Mindfulness Workshops
What is Mindfulness
Mindfulness is the ability to manage your thoughts, feeling and behaviours, allowing you to control how you respond and navigate difficult situations for the best outcome.
When we are being mindful, we monitor our thoughts and feelings and determine if they are useful to our current situation. According to a recent study we have up to 60,000 thoughts per day, and 80% of them thoughts are untrue (hypothetical or assumptions) or unhelpful.
On top of that the vast majority of our thoughts in that day are a repeat of thoughts that we have already had. When these reoccurring thoughts get out of control or associated with negative hypotheticals, we can be stuck in a loop that can trigger anxiety.
It would be useful to have the ability to filter out the unhelpful, untrue and damaging repetitive thoughts, and only listen to the new and relevant ones.


Welcome to Mindfulness through Horses


How can Mindfulness help You
For this we need to look at how the brain and body work together. When our brain has certain thoughts it releases hormones and chemicals into our body that gives us feelings that are tied to that thought. We then base our behaviours and actions on that feeling.

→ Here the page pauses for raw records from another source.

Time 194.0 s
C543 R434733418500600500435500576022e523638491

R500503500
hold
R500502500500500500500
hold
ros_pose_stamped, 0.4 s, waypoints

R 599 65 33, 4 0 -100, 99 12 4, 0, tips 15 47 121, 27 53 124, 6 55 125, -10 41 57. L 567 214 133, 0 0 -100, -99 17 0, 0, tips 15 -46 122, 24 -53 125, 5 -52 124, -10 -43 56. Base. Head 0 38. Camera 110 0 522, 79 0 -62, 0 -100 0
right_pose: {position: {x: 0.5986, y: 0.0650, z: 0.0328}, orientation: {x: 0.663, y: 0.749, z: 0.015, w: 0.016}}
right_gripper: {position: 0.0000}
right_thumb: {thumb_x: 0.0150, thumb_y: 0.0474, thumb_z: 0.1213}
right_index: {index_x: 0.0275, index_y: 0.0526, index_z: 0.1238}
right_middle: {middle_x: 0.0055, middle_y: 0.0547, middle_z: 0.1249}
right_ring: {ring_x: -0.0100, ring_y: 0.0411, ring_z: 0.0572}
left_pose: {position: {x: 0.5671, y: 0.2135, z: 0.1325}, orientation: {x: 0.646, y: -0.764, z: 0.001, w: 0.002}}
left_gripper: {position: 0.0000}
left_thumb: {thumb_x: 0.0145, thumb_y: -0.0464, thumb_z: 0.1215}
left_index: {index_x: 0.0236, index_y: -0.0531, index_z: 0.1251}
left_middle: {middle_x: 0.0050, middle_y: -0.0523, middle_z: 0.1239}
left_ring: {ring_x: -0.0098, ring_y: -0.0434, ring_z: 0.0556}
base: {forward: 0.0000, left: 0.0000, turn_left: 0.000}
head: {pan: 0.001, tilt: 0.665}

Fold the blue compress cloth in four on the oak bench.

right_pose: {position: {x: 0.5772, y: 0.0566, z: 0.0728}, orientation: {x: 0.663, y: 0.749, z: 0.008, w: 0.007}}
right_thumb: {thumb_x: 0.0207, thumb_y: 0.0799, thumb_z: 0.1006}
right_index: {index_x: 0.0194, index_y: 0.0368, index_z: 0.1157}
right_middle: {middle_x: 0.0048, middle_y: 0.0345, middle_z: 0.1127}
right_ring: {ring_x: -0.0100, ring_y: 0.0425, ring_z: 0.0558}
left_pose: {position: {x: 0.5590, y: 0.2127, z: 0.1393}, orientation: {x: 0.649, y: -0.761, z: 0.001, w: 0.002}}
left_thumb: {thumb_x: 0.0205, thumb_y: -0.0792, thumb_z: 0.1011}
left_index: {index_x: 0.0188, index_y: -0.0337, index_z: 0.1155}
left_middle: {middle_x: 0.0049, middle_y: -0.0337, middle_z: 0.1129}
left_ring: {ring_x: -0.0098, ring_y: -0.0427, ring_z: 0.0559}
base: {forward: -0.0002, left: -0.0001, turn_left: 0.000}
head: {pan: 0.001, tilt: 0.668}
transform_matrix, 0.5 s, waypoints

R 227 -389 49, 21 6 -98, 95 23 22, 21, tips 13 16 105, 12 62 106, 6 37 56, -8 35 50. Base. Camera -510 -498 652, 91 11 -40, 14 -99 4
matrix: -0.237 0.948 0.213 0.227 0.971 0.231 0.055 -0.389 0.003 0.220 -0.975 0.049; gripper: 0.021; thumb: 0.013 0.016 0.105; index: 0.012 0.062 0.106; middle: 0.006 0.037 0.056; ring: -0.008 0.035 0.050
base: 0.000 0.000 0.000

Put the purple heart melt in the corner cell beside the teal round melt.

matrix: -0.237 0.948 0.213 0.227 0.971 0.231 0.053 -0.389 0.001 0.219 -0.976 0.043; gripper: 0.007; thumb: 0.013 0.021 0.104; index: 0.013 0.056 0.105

Thought – Feeling – Action
Lets take a piece of cake as an example. We see a piece of cake and we have a thought “That cake looks nice” The feeling we then have is one of hunger and at this point we can see the very real body responses; a stomach grumble, an increase in our saliva. We subsequently feel craving and hunger for the cake, we then take action to have a piece.
We can apply the same logic to any day to day situation. With Harness Change we use the work with the horses to give you strategies and techniques to harness your mindfulness. You will use these techniques to manage your mind and choose your responses. With our techniques and strategies that you practice through the work with the horse you will be able to intervene with your mind and bodies natural process and give yourself opportunity to make a considered choice. In the example above, what if we were diabetic and didn’t want to risk having the cake.
We see the cake and we have a thought “the cake looks nice.” We then using mindfulness recognise this thought as unhelpful to our health. We then replace it with a thought of “I will not have the cake as it is not good for my health”. We may still feel some of the body responses but we are able to manage them through different strategies we learn when working with the horses, allowing you to make the choice to walk away from the cake.
Between stimulus and response there is a space.
In that space is our power to choose our response.
In our response lies our growth and our freedom.”